The ratio of foliar nitrogen to foliar phosphorus: a determinant of leaf attributes and height in life-forms of subtropical and tropical plant communities

Abstract

In the species-rich overstorey of tropical and subtropical closed-forests (rainforests), a series of life-forms (emergent trees, canopy trees, subcanopy trees, mid-stratum trees and shrubs, interlaced with lianes) of increasing basal area, height and foliage attributes (leaf area, leaf specific weight and internode length) develop in equilibrium with aerodynamic fluxes (frictional, thermal, evaporative ± atmospheric salinity) in the atmosphere as it flows turbulently over and through a plant community.
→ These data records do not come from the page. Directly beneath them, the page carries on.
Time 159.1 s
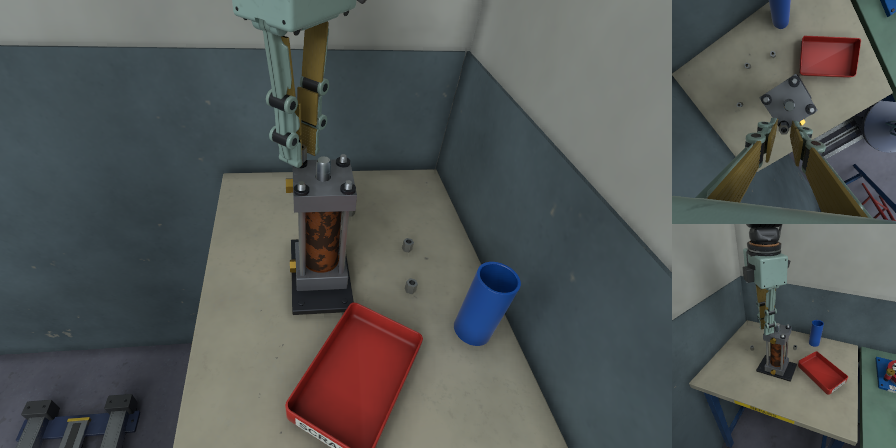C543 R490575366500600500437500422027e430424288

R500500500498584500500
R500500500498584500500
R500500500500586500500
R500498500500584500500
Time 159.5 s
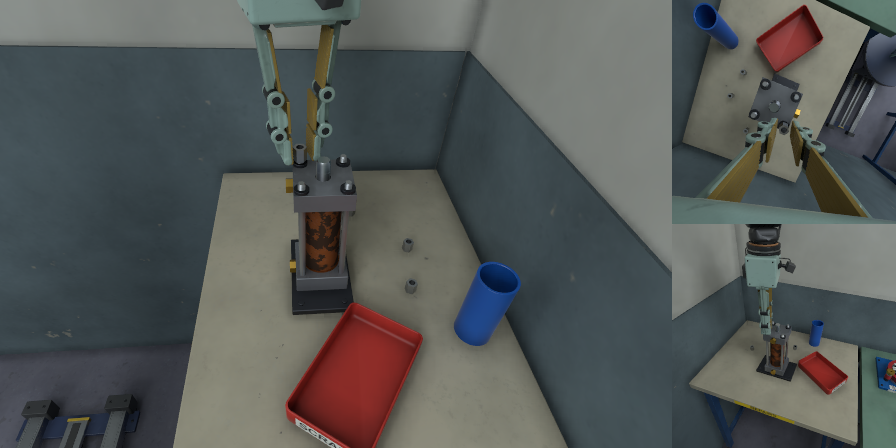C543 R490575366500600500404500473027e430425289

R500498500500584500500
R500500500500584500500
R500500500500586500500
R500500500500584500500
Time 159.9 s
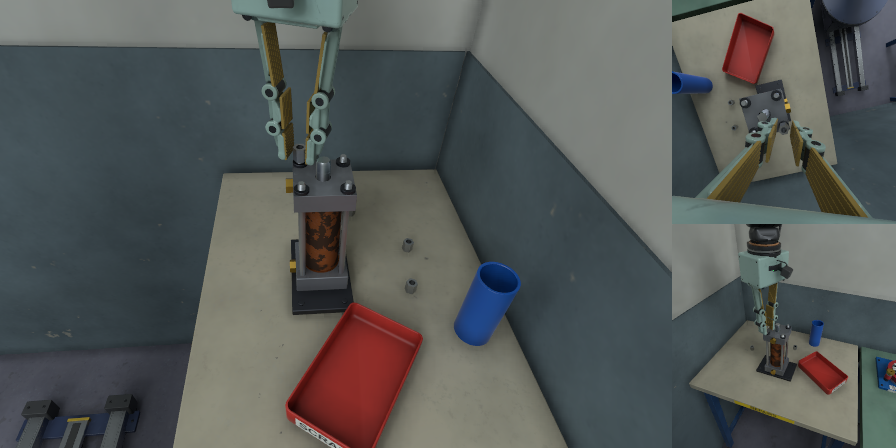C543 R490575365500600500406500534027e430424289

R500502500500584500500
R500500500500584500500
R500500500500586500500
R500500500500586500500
In both closed-forest and open-forest communities in eastern Australia, the translocation of high-energy nitrogen and phosphorus compounds into developing leaves – during the driest season of the year – increases as soil water becomes more available in the climatic gradient from the subhumid to the per-humid zone. Foliage attributes (leaf area and leaf specific weight) of vertical shoots are determined by the rate of input of high-energy compounds into developing shoot apices. Increasing nutrient input in the transpiration stream results in a greater number of leaves (with similar leaf specific weights) on vertical foliage shoots. The leaf area index of the tree is thus enhanced and leads to increased biomass, basal area and height at maturity. In each life-form within a closed-forest, the size of the root system is allometrically related to aboveground attributes. The ability of the root system to explore available nitrogen and phosphorus stored in the surface soil thus determines the attributes of developing foliage shoots in each of these life-forms. Both leaf areas and leaf specific weights decrease from maxima in canopy trees to leaves of subcanopy and mid-stratum trees in the milder climate under the dense structure of per-humid rainforests. In contrast, in the open-structured, subhumid rainforests, although leaf areas decrease in the gradient from canopy to mid-stratum trees – all exposed to direct solar radiation – leaf specific weights increase as temperatures in the boundary layer around growth-apices increase. The production of nitrate ions in soil, exposed to solar radiation in gaps, increases the uptake of nitrogen into leaves of pioneer trees. Larger and thinner leaves, with higher foliar N : P ratios and nitrate reductase activity, result in and enable rapid regeneration of the rainforest.